A local cookbook. I have a few that I really like - one from the hub's hometown church and one from a small town near my hometown. These are chock full of time-tested recipes and handy hints. Don't get me wrong, I still go to my trustworthy BH&G and Betty Crocker cookbooks when I need to know how to cook fish or a simple pie crust recipe (though, I really should have that one memorized by now), but I love those small-town cookbooks for interesting recipes. Where else can you find a dish called "Hanky Panky"?

This is the one from the hub's hometown church:It was a wedding shower present from my MIL. It has served me well the past five years.

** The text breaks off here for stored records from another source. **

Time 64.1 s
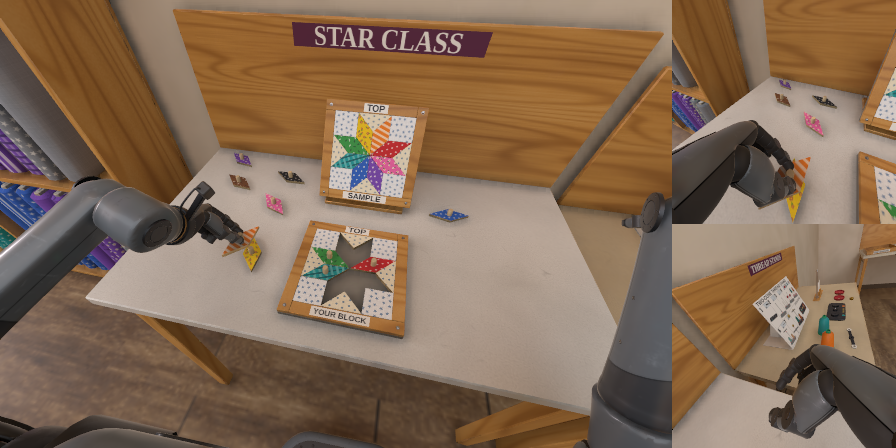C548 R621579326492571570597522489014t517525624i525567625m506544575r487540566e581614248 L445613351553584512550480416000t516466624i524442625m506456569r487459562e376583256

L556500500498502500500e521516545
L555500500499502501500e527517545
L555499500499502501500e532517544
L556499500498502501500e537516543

Today, I decided to make banana bread because I had some brown bananas we never got around to eating and needed to thin out my stash of woefully brown bananas from the freezer.

Woefully brown. Way beyond my personal taste for eating. The two really brown ones in the front were the two I pulled from the freezer. I actually prefer using brown bananas that have been frozen and then thawed for banana bread. I don't know what it is, but it just seems to work better.

The recipe (the bottom one):
Can you see the splotches on the page? Yeah, I've made this recipe a few times.

Best-Ever Banana Bread
1 3/4 c flour
1 1/2 c sugar
1 t baking soda
1/2 t salt
2 eggs
2 ripe bananas, mashed (I usually use three for that extra banana flavor)
1/2 c vegetable oil
1/4 c plus 1T buttermilk (this is what makes the recipe really yummy)
1t vanilla
1 c chopped nuts (optional, I never put them in)

In large bowl, stir together flour, sugar, soda and salt.

In another large bowl mix eggs, bananas, vegetable oil, buttermilk and vanilla:
Add flour mix:
Stir until just combined (be careful not to over mix - this can make the bread tough):Pour into greased 9x5x3 loaf pan:
I usually make two pans at a time because it doesn't last long in our house. I went a little nutty (get it, nutty?) with the one and sprinkled some chopped pecans on the top. It's something new I tried.

Bake at 325 for 1 hr 20 min:
My oven runs a bit hot, so I only put them in for about 1 hr 10 mins, and I could have even cut that back - the edges got a bit darker than I like. But there was a THS on E! about Britney that I was in the middle of watching. I mean, what does a girl have if not her celebrity gossip?
Yum! I think the one with the pecans turned out wonderfully. Sometime I'll have to try a brown sugar/cinnamon/nut crumble topping on one.

Now, they're just sitting in my kitchen taunting me.

1 comment:

kmm0305 said...

Mine has 1/2 c. more flour, marg for the oil, and some baking powder. Went through 1/2 of one loaf for brunch. :) What an inspiration you are.